Java files are compiled into class files which are java bytecode. These class files reside in a file structure where the top level is pointed to by the classpath variable. Compiling in C/C++ creates object files which can be linked into executable binaries. Java only compiles into bytecode files which are pulled in by the JVM at runtime. The following provide more explanation.
http://en.wikipedia.org/wiki/Java_bytecode
http://en.wikipedia.org/wiki/Java_compiler
http://en.wikipedia.org/wiki/Java_Virtual_Machine

How exactly does java compilation take place?

Confused by java compilation process
OK i know this: We write java source code, the compiler which is platform independent translates it into bytecode, then the jvm which is platform dependent translates it into machine code.
So from start, we write java source code. The compiler javac.exe is a .exe file. What exactly is this .exe file? Isn't the java compiler written in java, then how come there is .exe file which executes it? If the compiler code is written is java, then how come compiler code is executed at the compilation stage, since its the job of the jvm to execute java code. How can a language itself compile its own language code? It all seems like chicken and egg problem to me.
Now what exactly does the .class file contain? Is it a abstract syntax tree in text form, is it tabular information, what is it?
can anybody tell me clear and detailed way about how my java source code gets converted in machine code.
OK i know this: We write java source code, the compiler which is platform independent translates it into bytecode,
Actually the compiler itself works as a native executable (hence javac.exe). And true, it transforms source file into bytecode. The bytecode is platform independent, because it's targeted at Java Virtual Machine.
then the jvm which is platform dependent translates it into machine code.
Not always. As for Sun's JVM there are two jvms: client and server. They both can, but not certainly have to compile to native code.
So from start, we write java source code. The compiler javac.exe is a .exe file. What exactly is this .exe file? Isn't the java compiler written in java, then how come there is .exe file which executes it?
This exe file is a wrapped java bytecode. It's for convenience - to avoid complicated batch scripts. It starts a JVM and executes the compiler.
If the compiler code is written is java, then how come compiler code is executed at the compilation stage, since its the job of the jvm to execute java code.
That's exactly what wrapping code does.
How can a language itself compile its own language code? It all seems like chicken and egg problem to me.
True, confusing at first glance. Though, it's not only Java's idiom. The Ada's compiler is also written in Ada itself. It may look like a "chicken and egg problem", but in truth, it's only a bootstrapping problem.
Now what exactly does the .class file contain? Is it an abstract syntax tree in text form, is it tabular information, what is it?
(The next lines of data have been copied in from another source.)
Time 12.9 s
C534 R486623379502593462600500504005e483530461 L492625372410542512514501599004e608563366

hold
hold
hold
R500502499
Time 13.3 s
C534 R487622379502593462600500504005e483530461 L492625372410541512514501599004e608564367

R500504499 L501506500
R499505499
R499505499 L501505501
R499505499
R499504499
It's not Abstract Syntax Tree. AST is only used by tokenizer and compiler at compiling time to represent code in memory. .class file is like an assembly, but for JVM. JVM, in turn, is an abstract machine which can run specialized machine language - targeted only at virtual machine. In it's simplest, .class file has a very similar structure to normal assembly. At the beginning there are declared all static variables, then comes some tables of extern function signatures and lastly the machine code.
If You are really curious You can dig into classfile using "javap" utility. Here is sample (obfuscated) output of invoking javap -c Main:
0: new #2; //class SomeObject
3: dup
4: invokespecial #3; //Method SomeObject."<init>":()V
7: astore_1
8: aload_1
9: invokevirtual #4; //Method SomeObject.doSomething:()V
12: return
So You should have an idea already what it really is.
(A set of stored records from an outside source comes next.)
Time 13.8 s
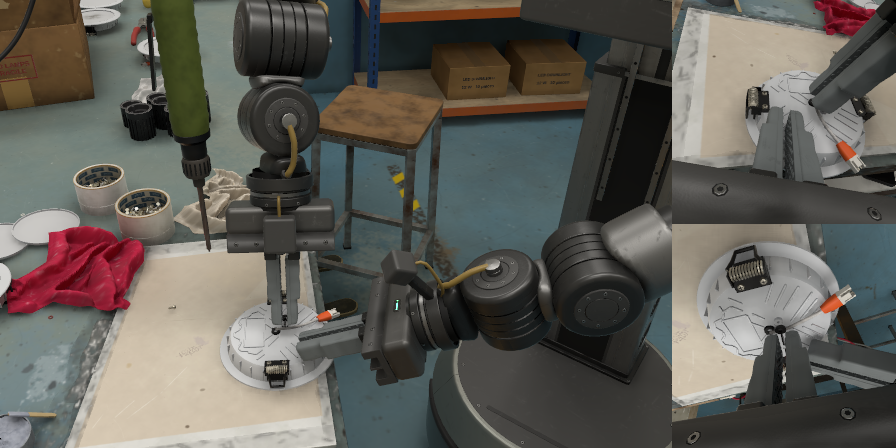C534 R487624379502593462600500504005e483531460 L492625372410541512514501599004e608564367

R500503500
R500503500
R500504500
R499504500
can anybody tell me clear and detailed way about how my java source code gets converted in machine code.
I think it should be more clear right now, but here's short summary:
You invoke javac pointing to your source code file. The internal reader (or tokenizer) of javac reads your file and builds an actual AST out of it. All syntax errors come from this stage.
The javac hasn't finished its job yet. When it has the AST the true compilation can begin. It's using visitor pattern to traverse AST and resolves external dependencies to add meaning (semantics) to the code. The finished product is saved as a .class file containing bytecode.
Now it's time to run the thing. You invoke java with the name of .class file. Now the JVM starts again, but to interpret Your code. The JVM may, or may not compile Your abstract bytecode into the native assembly. The Sun's HotSpot compiler in conjunction with Just In Time compilation may do so if needed. The running code is constantly being profiled by the JVM and recompiled to native code if certain rules are met. Most commonly the hot code is the first to compile natively.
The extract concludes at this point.